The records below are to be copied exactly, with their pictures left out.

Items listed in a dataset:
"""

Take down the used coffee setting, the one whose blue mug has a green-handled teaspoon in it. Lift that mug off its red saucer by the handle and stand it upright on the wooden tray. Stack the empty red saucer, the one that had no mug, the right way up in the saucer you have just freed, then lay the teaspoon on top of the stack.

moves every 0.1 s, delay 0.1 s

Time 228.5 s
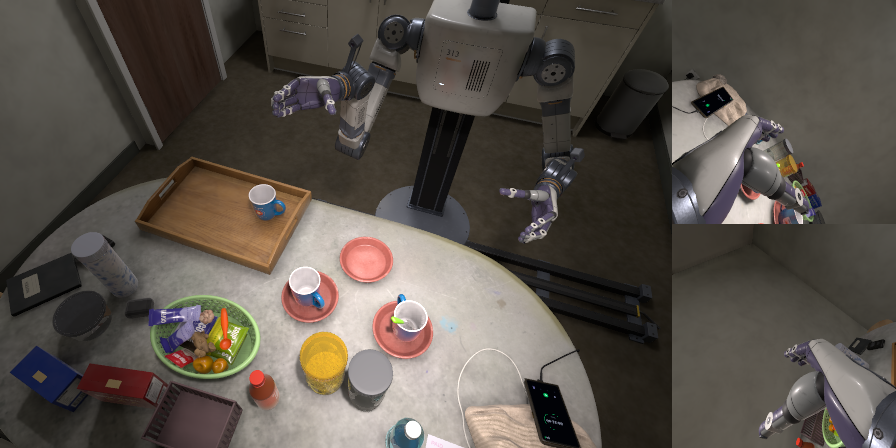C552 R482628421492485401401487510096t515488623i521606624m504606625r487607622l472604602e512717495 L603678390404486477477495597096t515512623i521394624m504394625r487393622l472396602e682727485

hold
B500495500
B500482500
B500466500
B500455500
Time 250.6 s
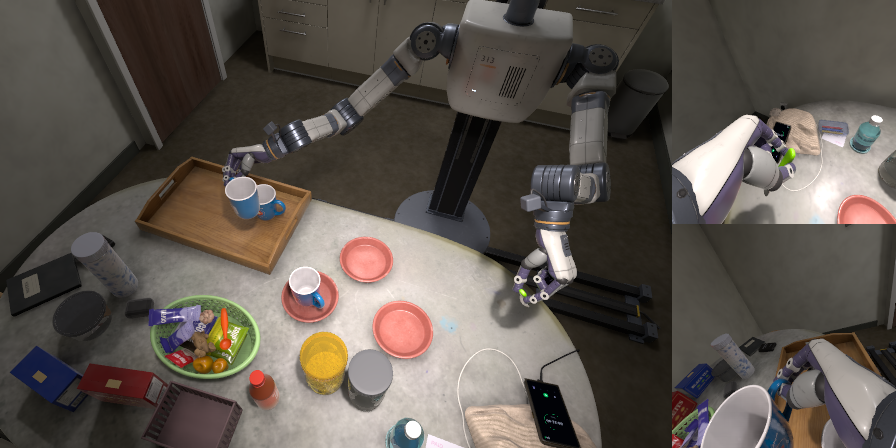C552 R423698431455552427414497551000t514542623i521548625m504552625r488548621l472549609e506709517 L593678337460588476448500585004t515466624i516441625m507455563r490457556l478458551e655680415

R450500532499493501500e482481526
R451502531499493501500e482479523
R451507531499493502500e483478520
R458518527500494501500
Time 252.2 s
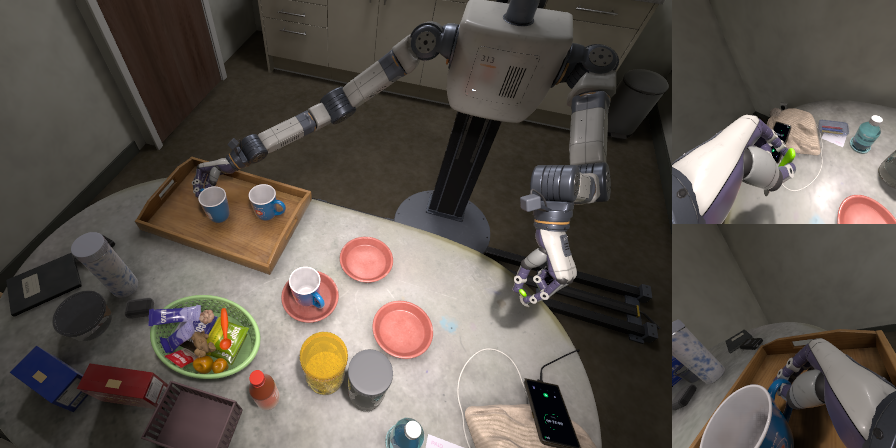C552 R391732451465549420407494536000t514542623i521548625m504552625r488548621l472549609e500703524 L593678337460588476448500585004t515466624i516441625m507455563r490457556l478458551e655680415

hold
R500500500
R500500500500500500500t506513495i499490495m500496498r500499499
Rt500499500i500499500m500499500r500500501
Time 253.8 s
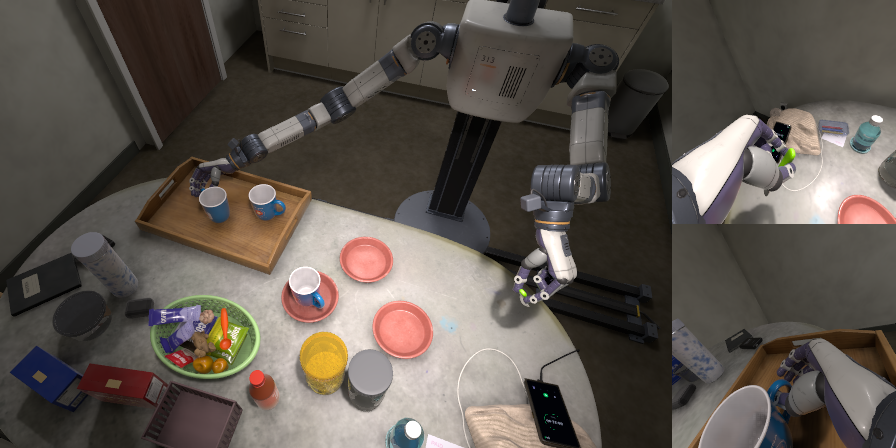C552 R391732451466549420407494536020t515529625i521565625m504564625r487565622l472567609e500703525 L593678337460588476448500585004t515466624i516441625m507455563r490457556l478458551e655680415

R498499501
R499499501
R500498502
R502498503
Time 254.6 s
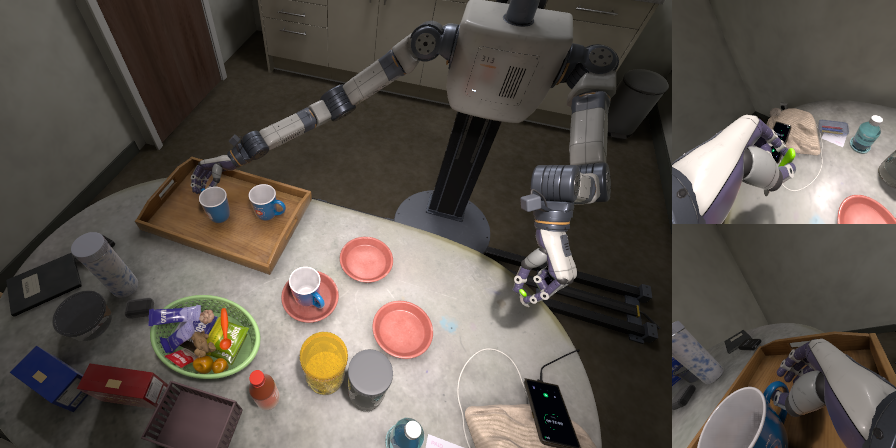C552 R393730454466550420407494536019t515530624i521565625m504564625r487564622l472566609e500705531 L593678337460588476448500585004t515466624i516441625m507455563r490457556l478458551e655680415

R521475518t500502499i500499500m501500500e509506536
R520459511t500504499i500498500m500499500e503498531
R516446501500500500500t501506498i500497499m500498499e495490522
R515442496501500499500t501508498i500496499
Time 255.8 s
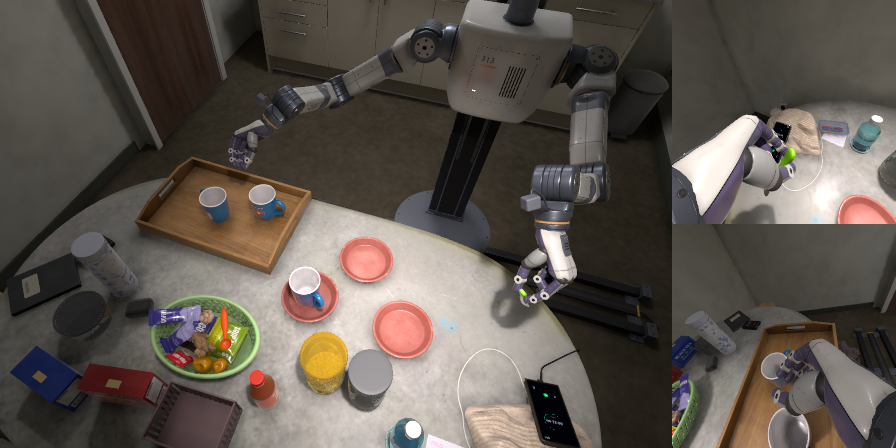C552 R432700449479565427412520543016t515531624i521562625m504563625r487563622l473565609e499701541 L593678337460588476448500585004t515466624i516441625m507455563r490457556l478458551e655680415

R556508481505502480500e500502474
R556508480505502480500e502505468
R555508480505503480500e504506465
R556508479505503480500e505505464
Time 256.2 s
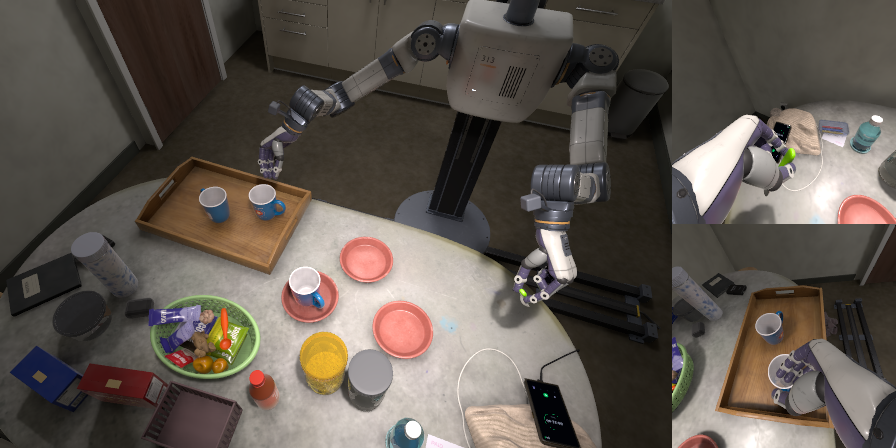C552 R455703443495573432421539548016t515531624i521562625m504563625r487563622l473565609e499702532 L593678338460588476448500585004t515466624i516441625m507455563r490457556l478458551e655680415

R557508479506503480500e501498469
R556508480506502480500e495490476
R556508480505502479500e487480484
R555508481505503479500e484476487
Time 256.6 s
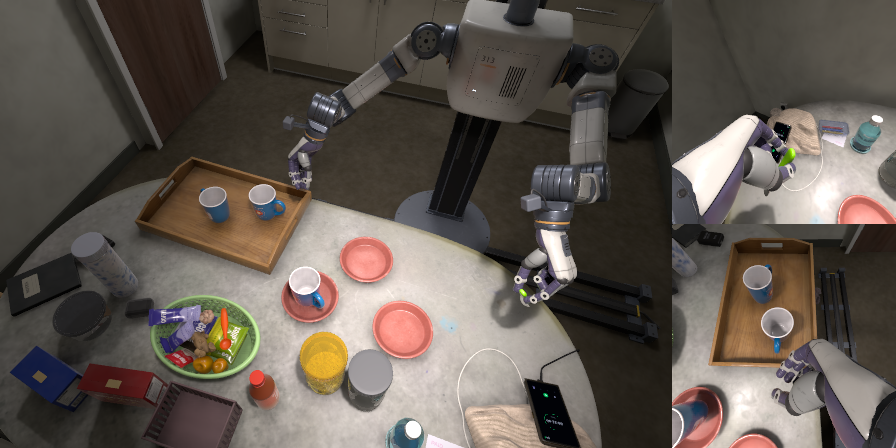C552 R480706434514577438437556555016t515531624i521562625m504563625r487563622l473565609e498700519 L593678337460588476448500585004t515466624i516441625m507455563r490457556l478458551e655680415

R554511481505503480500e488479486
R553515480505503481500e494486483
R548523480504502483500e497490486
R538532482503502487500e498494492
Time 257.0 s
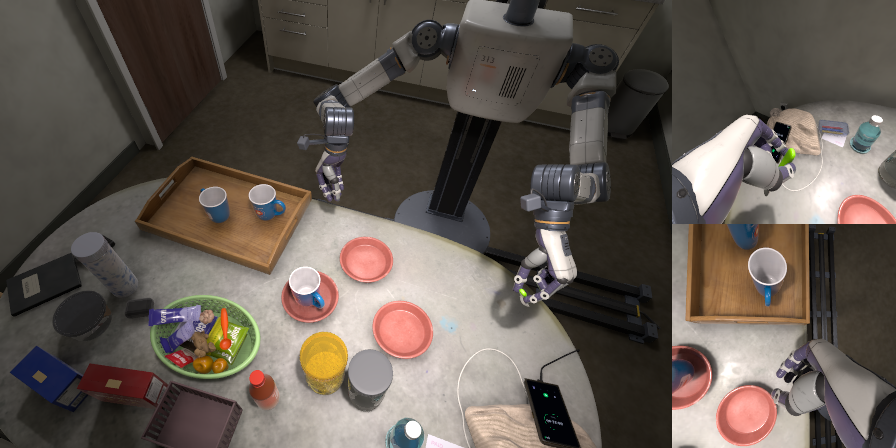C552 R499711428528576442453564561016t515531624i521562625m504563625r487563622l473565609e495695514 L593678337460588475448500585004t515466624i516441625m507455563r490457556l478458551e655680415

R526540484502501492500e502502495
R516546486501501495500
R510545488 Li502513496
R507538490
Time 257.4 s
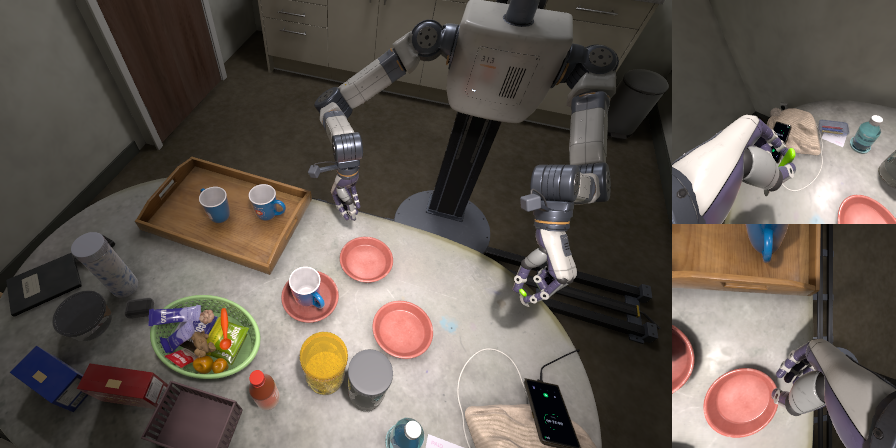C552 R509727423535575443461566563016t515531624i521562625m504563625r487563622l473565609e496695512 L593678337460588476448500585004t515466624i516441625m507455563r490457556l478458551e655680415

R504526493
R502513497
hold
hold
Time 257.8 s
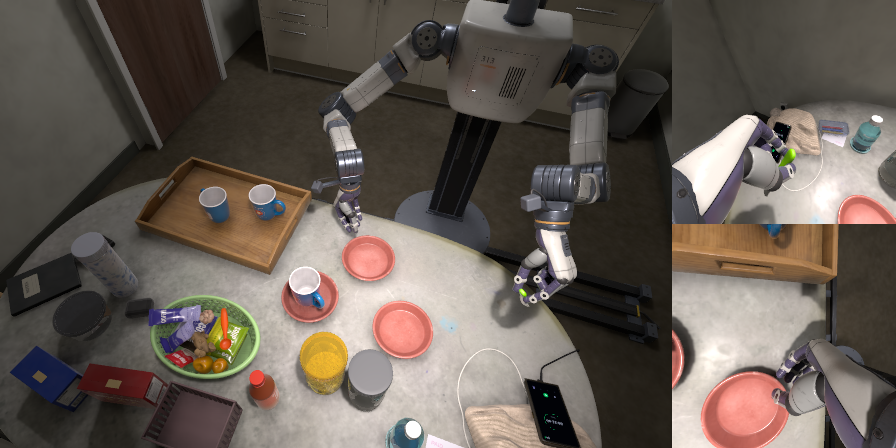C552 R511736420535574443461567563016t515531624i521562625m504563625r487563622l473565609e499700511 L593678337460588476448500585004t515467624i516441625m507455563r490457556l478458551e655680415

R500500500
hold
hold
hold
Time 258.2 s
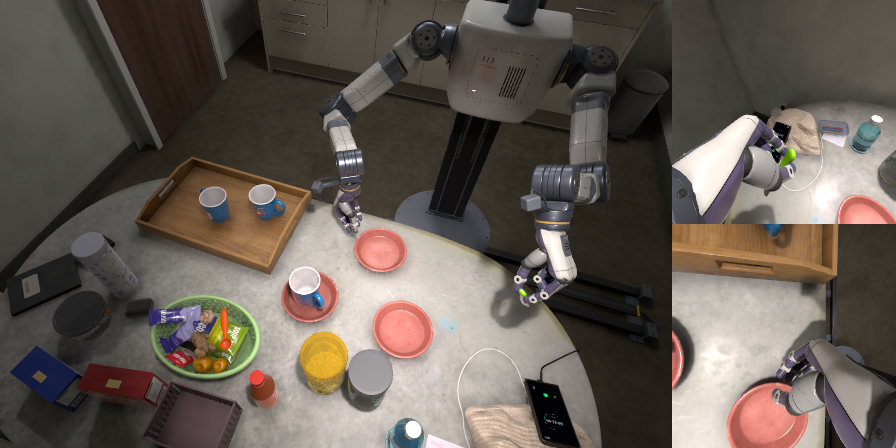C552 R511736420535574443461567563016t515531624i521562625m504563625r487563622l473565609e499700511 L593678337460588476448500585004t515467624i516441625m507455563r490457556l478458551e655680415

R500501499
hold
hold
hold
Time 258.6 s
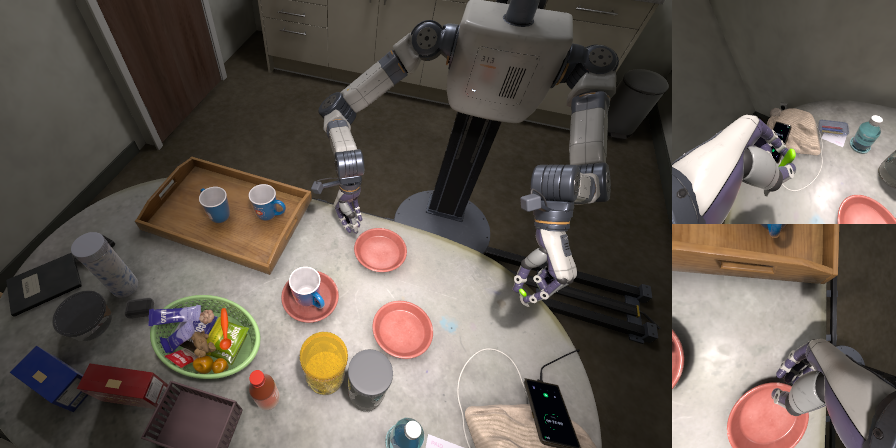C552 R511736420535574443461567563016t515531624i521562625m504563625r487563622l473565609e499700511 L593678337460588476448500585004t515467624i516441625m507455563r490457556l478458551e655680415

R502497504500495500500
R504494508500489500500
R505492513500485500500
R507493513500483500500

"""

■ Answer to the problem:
Take down the used coffee setting, the one whose blue mug has a green-handled teaspoon in it. Lift that mug off its red saucer by the handle and stand it upright on the wooden tray. Stack the empty red saucer, the one that had no mug, the right way up in the saucer you have just freed, then lay the teaspoon on top of the stack.

moves every 0.1 s, delay 0.1 s

Time 228.5 s
C552 R482628421492485401401487510096t515488623i521606624m504606625r487607622l472604602e512717495 L603678390404486477477495597096t515512623i521394624m504394625r487393622l472396602e682727485

hold
B500495500
B500482500
B500466500
B500455500
Time 250.6 s
C552 R423698431455552427414497551000t514542623i521548625m504552625r488548621l472549609e506709517 L593678337460588476448500585004t515466624i516441625m507455563r490457556l478458551e655680415

R450500532499493501500e482481526
R451502531499493501500e482479523
R451507531499493502500e483478520
R458518527500494501500
Time 252.2 s
C552 R391732451465549420407494536000t514542623i521548625m504552625r488548621l472549609e500703524 L593678337460588476448500585004t515466624i516441625m507455563r490457556l478458551e655680415

hold
R500500500
R500500500500500500500t506513495i499490495m500496498r500499499
Rt500499500i500499500m500499500r500500501
Time 253.8 s
C552 R391732451466549420407494536020t515529625i521565625m504564625r487565622l472567609e500703525 L593678337460588476448500585004t515466624i516441625m507455563r490457556l478458551e655680415

R498499501
R499499501
R500498502
R502498503
Time 254.6 s
C552 R393730454466550420407494536019t515530624i521565625m504564625r487564622l472566609e500705531 L593678337460588476448500585004t515466624i516441625m507455563r490457556l478458551e655680415

R521475518t500502499i500499500m501500500e509506536
R520459511t500504499i500498500m500499500e503498531
R516446501500500500500t501506498i500497499m500498499e495490522
R515442496501500499500t501508498i500496499
Time 255.8 s
C552 R432700449479565427412520543016t515531624i521562625m504563625r487563622l473565609e499701541 L593678337460588476448500585004t515466624i516441625m507455563r490457556l478458551e655680415

R556508481505502480500e500502474
R556508480505502480500e502505468
R555508480505503480500e504506465
R556508479505503480500e505505464
Time 256.2 s
C552 R455703443495573432421539548016t515531624i521562625m504563625r487563622l473565609e499702532 L593678338460588476448500585004t515466624i516441625m507455563r490457556l478458551e655680415

R557508479506503480500e501498469
R556508480506502480500e495490476
R556508480505502479500e487480484
R555508481505503479500e484476487
Time 256.6 s
C552 R480706434514577438437556555016t515531624i521562625m504563625r487563622l473565609e498700519 L593678337460588476448500585004t515466624i516441625m507455563r490457556l478458551e655680415

R554511481505503480500e488479486
R553515480505503481500e494486483
R548523480504502483500e497490486
R538532482503502487500e498494492
Time 257.0 s
C552 R499711428528576442453564561016t515531624i521562625m504563625r487563622l473565609e495695514 L593678337460588475448500585004t515466624i516441625m507455563r490457556l478458551e655680415

R526540484502501492500e502502495
R516546486501501495500
R510545488 Li502513496
R507538490
Time 257.4 s
C552 R509727423535575443461566563016t515531624i521562625m504563625r487563622l473565609e496695512 L593678337460588476448500585004t515466624i516441625m507455563r490457556l478458551e655680415

R504526493
R502513497
hold
hold
Time 257.8 s
C552 R511736420535574443461567563016t515531624i521562625m504563625r487563622l473565609e499700511 L593678337460588476448500585004t515467624i516441625m507455563r490457556l478458551e655680415

R500500500
hold
hold
hold
Time 258.2 s
C552 R511736420535574443461567563016t515531624i521562625m504563625r487563622l473565609e499700511 L593678337460588476448500585004t515467624i516441625m507455563r490457556l478458551e655680415

R500501499
hold
hold
hold
Time 258.6 s
C552 R511736420535574443461567563016t515531624i521562625m504563625r487563622l473565609e499700511 L593678337460588476448500585004t515467624i516441625m507455563r490457556l478458551e655680415

R502497504500495500500
R504494508500489500500
R505492513500485500500
R507493513500483500500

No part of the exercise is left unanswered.